1. The plant tissue culture detoxification method is characterized by comprising the following steps of:

taking virus-infected strawberry or kiwi fruit explants, and placing the explants in a subculture medium containing coriolus versicolor glycopeptides for subculture to obtain tissue culture seedlings;

wherein, the concentration of Coriolus versicolor glycopeptide in the secondary culture medium for culturing the strawberry explant is 500-1000 mug/mL, and the concentration of Coriolus versicolor glycopeptide in the secondary culture medium for culturing the kiwi explant is 500 mug/mL;

cutting the stem tip of the tissue culture seedling, cutting the stem tip with the length of 0.5-mm-1.5-mm, and placing the stem tip in an unused secondary culture medium for regeneration culture to obtain a regenerated plant of strawberry or kiwi fruit;

and taking the leaves of the regenerated plants to carry out virus detection to obtain virus-free seedlings of the strawberries or the kiwi fruits.

2. The plant tissue culture detoxification method according to claim 1, wherein: the virus-infected plants were deprived of their leaves, leaving the stem segment of 1cm as the explant.

3. The method of claim 1, wherein the subculture medium comprising coriolus versicolor glycopeptide comprises: dissolving Coriolus versicolor glycopeptide with purified water, filtering with 0.22 micrometer bacterial filter, and adding into the subculture medium.

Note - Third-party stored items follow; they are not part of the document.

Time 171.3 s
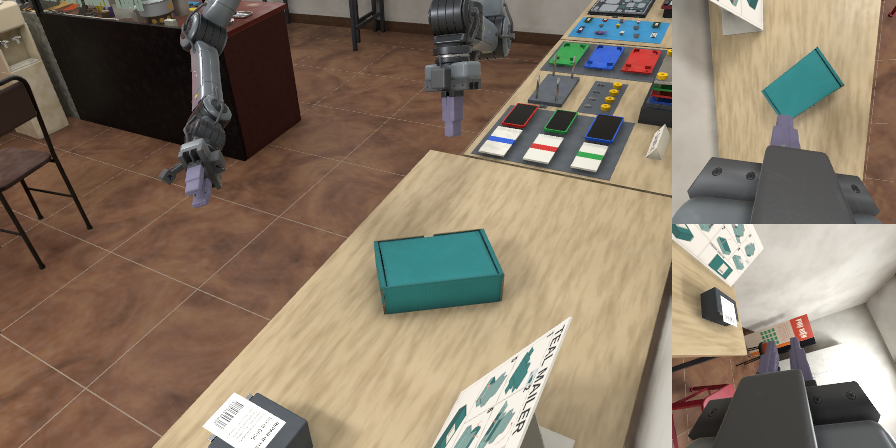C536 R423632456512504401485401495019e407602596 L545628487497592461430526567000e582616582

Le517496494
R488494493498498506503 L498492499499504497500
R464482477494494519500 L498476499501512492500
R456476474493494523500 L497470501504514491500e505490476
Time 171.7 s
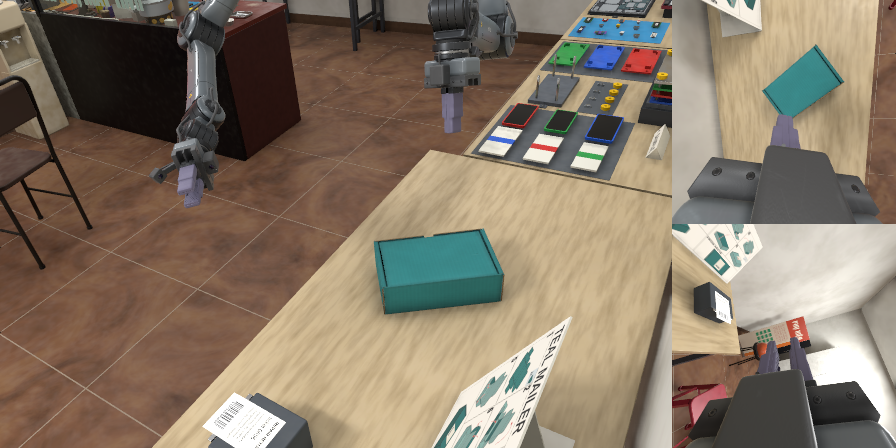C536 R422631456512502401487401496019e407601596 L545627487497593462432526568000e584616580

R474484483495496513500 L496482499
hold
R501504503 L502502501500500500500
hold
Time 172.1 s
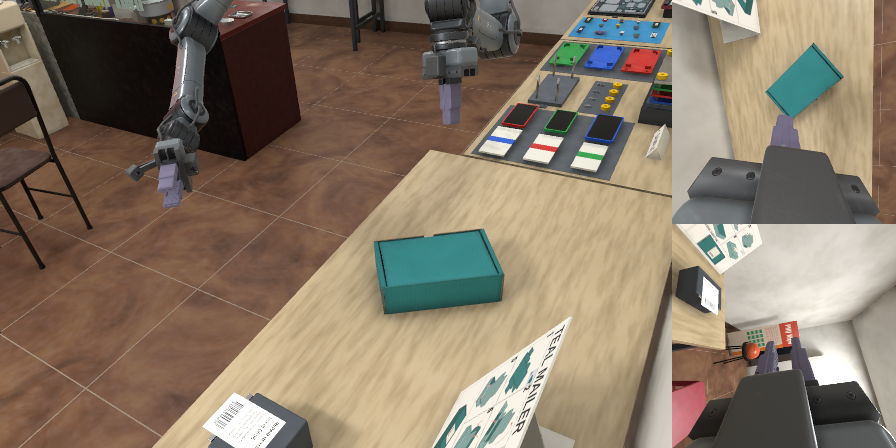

4. The plant tissue culture detoxification method according to claim 1, wherein: the subculture medium includes: MS, sucrose at a concentration of 30g/L, agar at a concentration of 7.5g/L, 6-BA at a concentration of 0.5mg/L and IBA at a concentration of 0.1mg/L, wherein the pH of the subculture medium was 5.8.

5. The plant tissue culture detoxification method according to claim 1, wherein: the time of the secondary culture is 40-50 days.

6. The plant tissue culture detoxification method according to claim 1, wherein: the cutting of the stem tip of the tissue culture seedling comprises the following steps: and placing the tissue culture seedlings under a microscope, and cutting the stem tips with different lengths respectively.

7. The plant tissue culture detoxification method according to claim 1, wherein: the regeneration culture time is 1-3 months.

8. The plant tissue culture detoxification method according to claim 1, wherein: the virus detection comprises RT-PCR detection of leaves of the regenerated plant.

9. The plant tissue culture detoxification method according to claim 1, wherein: the step of obtaining the detoxified seedling comprises cutting stem segments of the regenerated plants without the infection virus for subculture so as to obtain plant tissue culture seedlings without the infection virus;

and rooting and transplanting the plant tissue culture seedlings which are not infected with viruses.